Stock Bullishness Is Heating Up
Markets were already in a strong uptrend. But the day after the election helped turn 2024 into one of the best years on record…
The S&P 500 is up 25% this year. That puts us on pace for one of the 10 best years since 1950.
The postelection rally has been impressive. But there’s one catch… It’s in danger of getting ahead of itself.
Futures traders recently reached the most bullish level they’ve been since early 2022. And if that bullish trend continues, it could signal tough times ahead for the broad market.
The good news is that we haven’t hit euphoria yet. And that means stocks could still move higher in the months ahead.
Let me explain…
Sentiment always follows price. The longer a bull market goes on, the more excited investors get to own stocks.
It’s not plain old excitement you have to worry about, though… It’s euphoria. That’s when high sentiment becomes a warning sign of potential pain on the horizon.
Unfortunately, we’re getting near that stage. That’s according to the Commitment of Traders (“COT”) report on S&P 500 E-Mini futures…

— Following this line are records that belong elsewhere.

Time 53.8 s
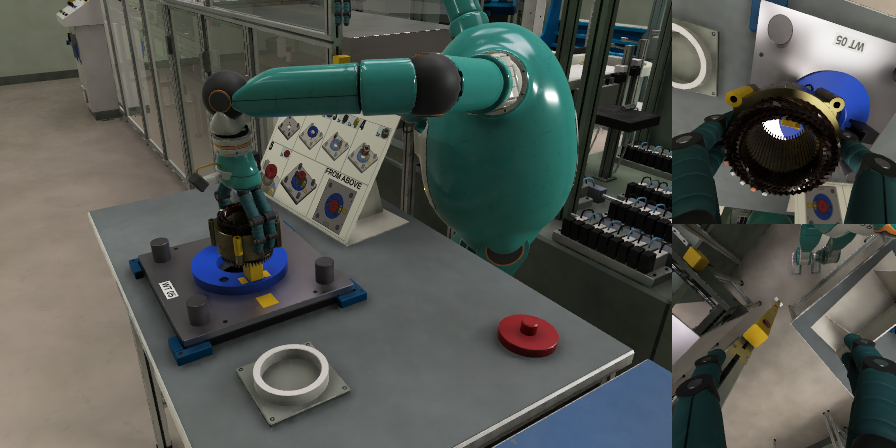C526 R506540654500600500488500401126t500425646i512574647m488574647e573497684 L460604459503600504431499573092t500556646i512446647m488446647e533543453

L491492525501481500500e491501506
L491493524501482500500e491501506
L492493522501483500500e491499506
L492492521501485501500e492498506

The COT report shows what futures traders are doing with their money. And the E-Mini contracts on the S&P 500 are simply smaller contracts. They’re where most of the action is in S&P 500 futures.

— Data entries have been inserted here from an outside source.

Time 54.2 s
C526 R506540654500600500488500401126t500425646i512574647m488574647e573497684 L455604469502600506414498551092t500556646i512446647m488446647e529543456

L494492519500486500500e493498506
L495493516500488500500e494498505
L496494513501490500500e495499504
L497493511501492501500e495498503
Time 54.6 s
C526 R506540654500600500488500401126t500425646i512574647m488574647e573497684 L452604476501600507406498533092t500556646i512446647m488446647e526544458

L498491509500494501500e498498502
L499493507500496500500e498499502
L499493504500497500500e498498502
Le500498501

Futures traders have a bad habit of piling into the same bet at the worst times. That makes the COT report a useful contrarian indicator. And recently, it showed that these folks were the most bullish on stocks they’d been in years. Take a look…
The COT reading for stocks was at a low last year. It has exploded higher since then.

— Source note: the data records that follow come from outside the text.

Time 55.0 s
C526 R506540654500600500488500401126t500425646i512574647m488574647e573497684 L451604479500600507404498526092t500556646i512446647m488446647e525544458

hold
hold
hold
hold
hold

Again, that’s no real surprise. Stocks have been on an incredible run over the past couple of years. The S&P 500 is up more than 40% since the reading bottomed last year.
Now, though, the market is getting frothy. The COT spiked after the election, with traders making the most bullish bets we’d seen since April 2022… when the last bear market was taking hold.
The good news is, we’re still below those early 2022 highs. We’re also still below the highs of early 2018, which became another painful year for investors. And after the election spike, the COT fell dramatically the week after. So this bullishness might not be moving to euphoria just yet.
Also, when it comes to sentiment extremes, lots of warning signs tend to flash together when a major decline is near. And most other sentiment indicators today are either in no-man’s-land or just getting bullish.
We’re not getting euphoric readings across the board. And that’s a good thing.
This recent COT measure is one of the most bullish readings we’re seeing today… So we need to keep a close eye on this signal. And we need to watch other sentiment indicators to see if they begin to match the COT for bullishness.
If investors move from bullish to euphoric, it’ll be time to worry about the markets. Fortunately, we’re not there yet. And that means we want to keep owning stocks now.